Жить в страхе, что тебе везде суждено томиться от скуки, даже в Боге… Именно в неотвязной мысли об этой запредельной скуке я вижу причину своего духовного несовершенства.
Эпикуреизм или стоицизм — что выбрать? Я перехожу от одного к другому и чаще всего храню верность обоим сразу, что является моей манерой соглашаться с изречениями, которая была свойственна Античности до того, как ее наводнили догмы.
Бездействию мы обязаны тем, что оно предохраняет нас от инфляции, которая подстерегает многих из-за избытка тщеславия, труда или таланта. Если не утешительно, то, во всяком случае, лестно сказать себе, что умрешь, так и не проявив себя в полной мере.

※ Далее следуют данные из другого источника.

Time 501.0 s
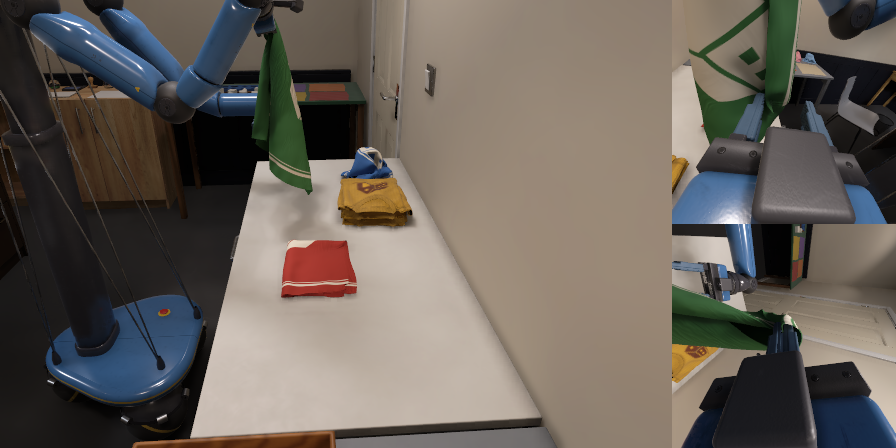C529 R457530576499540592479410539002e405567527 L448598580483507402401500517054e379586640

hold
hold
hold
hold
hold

Кричал о своих сомнениях на всех углах и вместе с тем причислял себя к той школе скромности, которая называется скептицизмом.
Зануды, расхитители нашего времени, оказывают нам огромную услугу, мешая оставить после себя полную выставку наших талантов.
Мы вольны любить кого угодно, за исключением себе подобных именно потому, что они похожи на нас.
Этого факта достаточно, чтобы объяснить, почему история такова, какова она есть.
Большинство наших бед ведут свое начало издалека, от того или иного нашего предка, которого погубили собственные излишества. Мы наказаны за его невоздержанность: нет нужды пить — он уже выпил все за нас. Похмелье, которое нас столь поражает, — это цена, которую мы платим за его эйфорию.
Тридцать лет экстатического поклонения Сигарете. Теперь, когда я вижу, как другие приносят жертвы моему бывшему идолу, я их не понимаю, я считаю их свихнувшимися или тупицами. Если побежденный «порок» становится нам до такой степени чуждым, как не остолбенеть перед тем пороком, которому мы еще не предавались?
Чтобы обмануть меланхолию, нужно беспрерывно двигаться. Стоит остановиться, и она вновь просыпается, если только она вообще когда-либо дремала.
Желание работать приходит ко мне лишь тогда, когда у меня назначена встреча. Я всегда иду туда, уверенный в том, что упускаю единственную возможность превзойти самого себя.
«Я не могу обходиться без вещей, до которых мне нет никакого дела», — любила повторять герцогиня дю Мен.
Легкомыслие, доведенное до такой степени, есть предвестие аскетизма.
Если бы Всемогущему было дано вообразить себе, как тяжко мне бывает порой совершить хоть малейшее действие, в порыве милосердия он не преминул бы уступить мне свое место.
Если не знаешь, в какую сторону идти, лучше предпочесть бессвязное размышление — отражение времени, разлетевшегося в клочья.
То, что я знаю, уничтожает то, чего я хочу.
Возвращаясь из крематория. Мгновенное обесценивание Вечности и всех остальных слов с Большой Буквы.
Состояние невообразимой подавленности, а затем выход за пределы вселенной и за пределы прочности мозга.
Мысль о смерти порабощает тех, кого она преследует. Она освободительна лишь в начале; потом она перерождается в наваждение, переставая, таким образом, быть мыслью.
Мир есть божественная случайность, accidens Dei. Насколько справедлива формулировка Альберта Великого!